Adressing Parks Shortage Crucial To Future Of L.A.

Los Angeles is one of the most parks-deficient cities on the West coast. How planners address this shortage will shape the future of the city, writes Christopher Hawthorne.

2 minute read

August 21, 2007, 1:00 PM PDT

By Nate Berg


"An old cliché holds that we don't really need parks in L.A., at least not the way people in other cities do, because we've all got miniature ones in our backyards. That may have been true in 1950 or 1980, when a middle-class family could move here and afford a single-family house on a leafy, spacious lot, but it's not any longer."

"The fact is we've been desperately park-poor in this town for years. According to a 2000 study by the Urban Land Institute, L.A. has less park space per acre than any other city on the West Coast.

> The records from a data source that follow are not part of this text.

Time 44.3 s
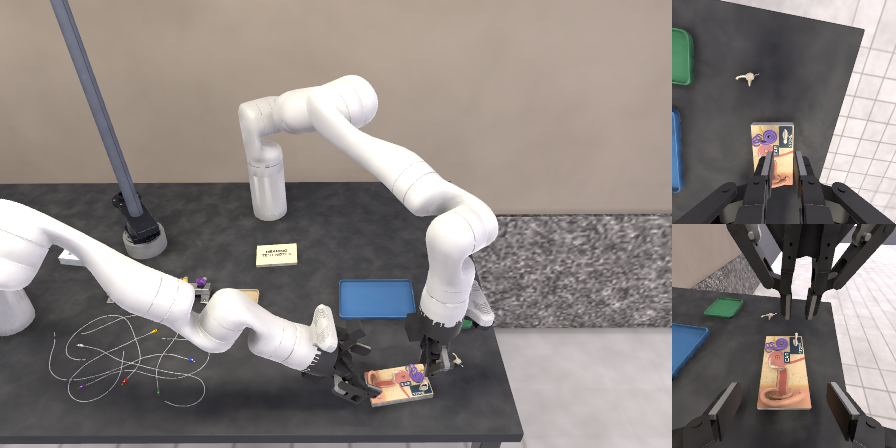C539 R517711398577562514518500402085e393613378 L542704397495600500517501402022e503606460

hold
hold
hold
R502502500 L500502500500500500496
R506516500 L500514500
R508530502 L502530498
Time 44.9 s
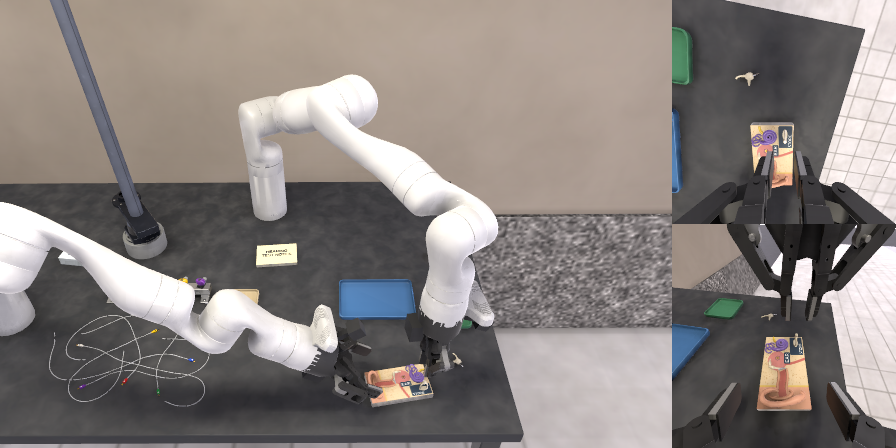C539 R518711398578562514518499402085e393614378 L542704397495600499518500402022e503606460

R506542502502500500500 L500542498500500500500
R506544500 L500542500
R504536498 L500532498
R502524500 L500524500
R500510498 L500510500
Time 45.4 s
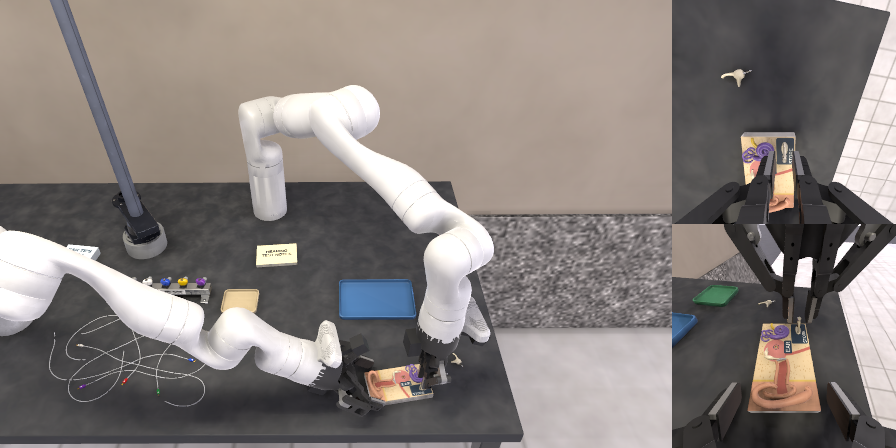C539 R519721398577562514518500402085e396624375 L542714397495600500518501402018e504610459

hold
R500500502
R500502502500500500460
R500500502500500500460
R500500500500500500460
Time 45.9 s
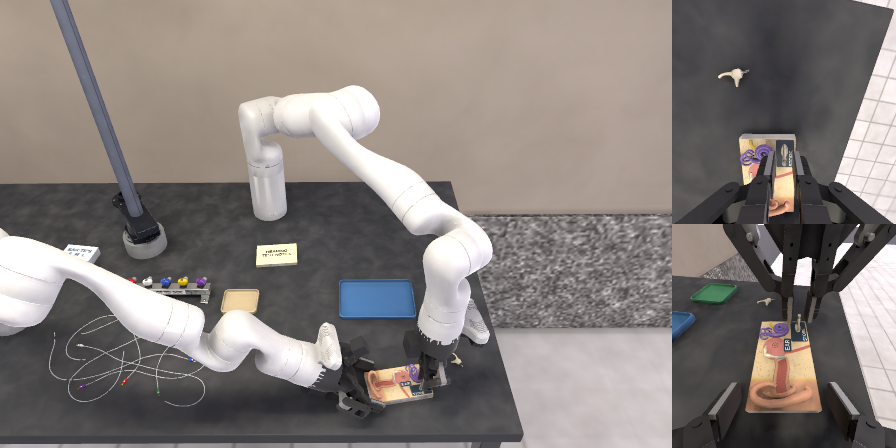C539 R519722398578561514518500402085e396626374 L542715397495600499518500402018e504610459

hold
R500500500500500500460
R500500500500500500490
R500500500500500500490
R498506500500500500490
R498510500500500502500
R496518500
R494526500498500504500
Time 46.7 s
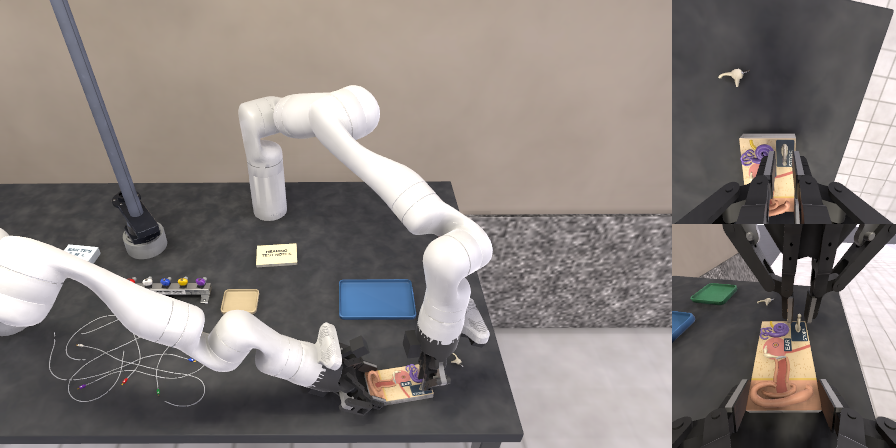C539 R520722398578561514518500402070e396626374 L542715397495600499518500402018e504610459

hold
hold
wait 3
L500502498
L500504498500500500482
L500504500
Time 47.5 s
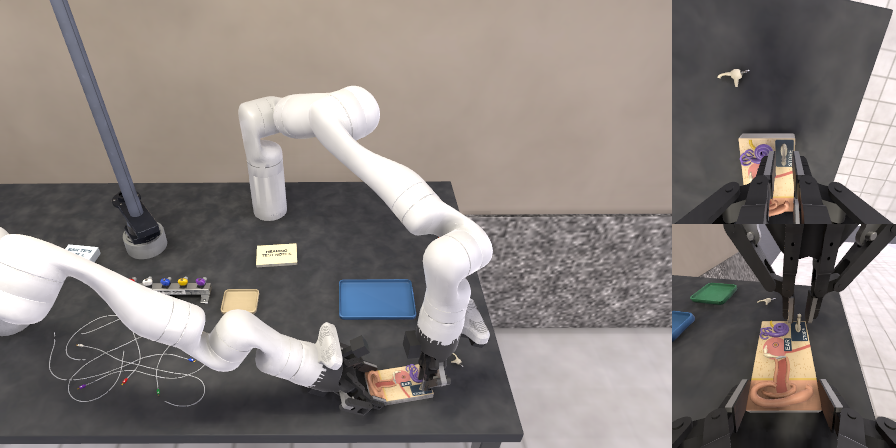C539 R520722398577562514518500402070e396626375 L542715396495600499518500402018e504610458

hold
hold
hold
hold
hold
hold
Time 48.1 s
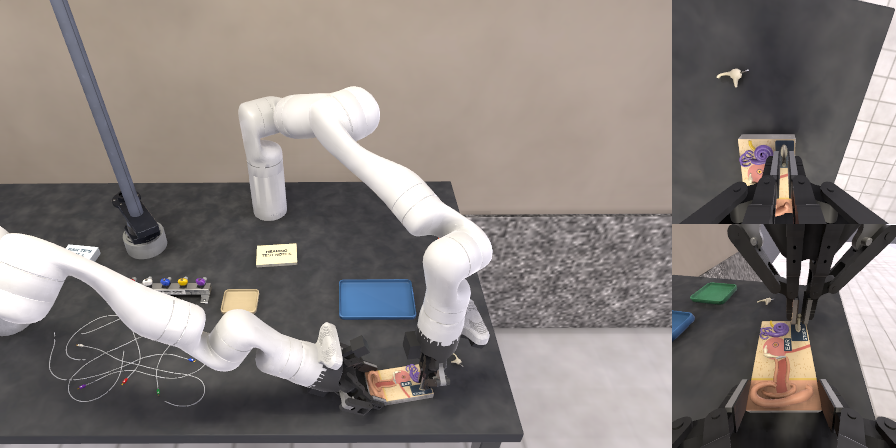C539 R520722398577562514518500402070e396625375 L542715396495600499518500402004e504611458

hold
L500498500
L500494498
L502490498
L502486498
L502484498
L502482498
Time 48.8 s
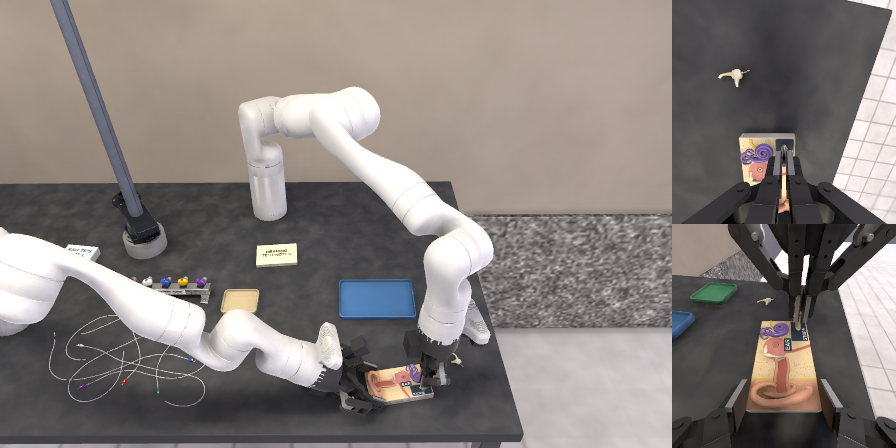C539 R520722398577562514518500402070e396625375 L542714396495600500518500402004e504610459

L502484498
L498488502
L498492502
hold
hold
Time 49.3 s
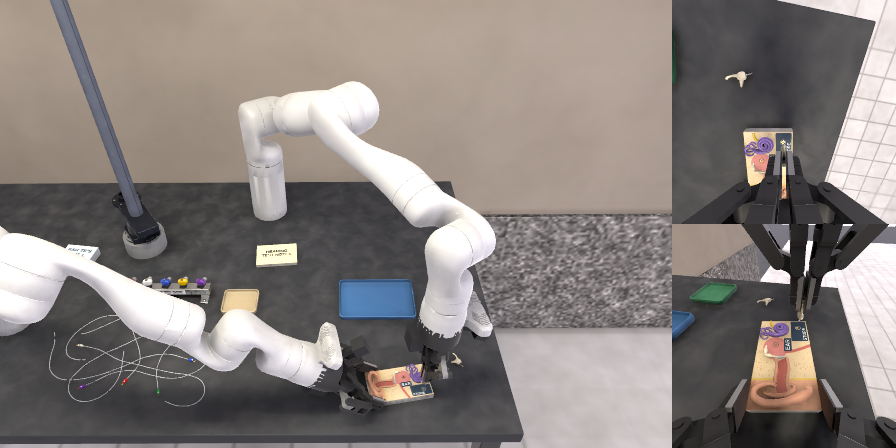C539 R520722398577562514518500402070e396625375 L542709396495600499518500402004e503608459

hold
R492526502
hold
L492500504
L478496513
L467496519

Other research has shown that parks are scarcest in low-income neighborhoods, where high residential density means they're needed the most. The Trust for Public Land has declared that 'the case for new parks in Los Angeles is perhaps the most compelling of any American metropolitan area.'"

"And it's not just a growing need for open space that makes parks one of the most crucial urban-planning issues Los Angeles will face in coming years. Our parks are the stages on which we are beginning to play out debates about the changing character of the city and how we use it. Any L.A. park therefore acts as a sign of things to come, however paradoxical: a view framed by grass and trees into a denser, more urban future."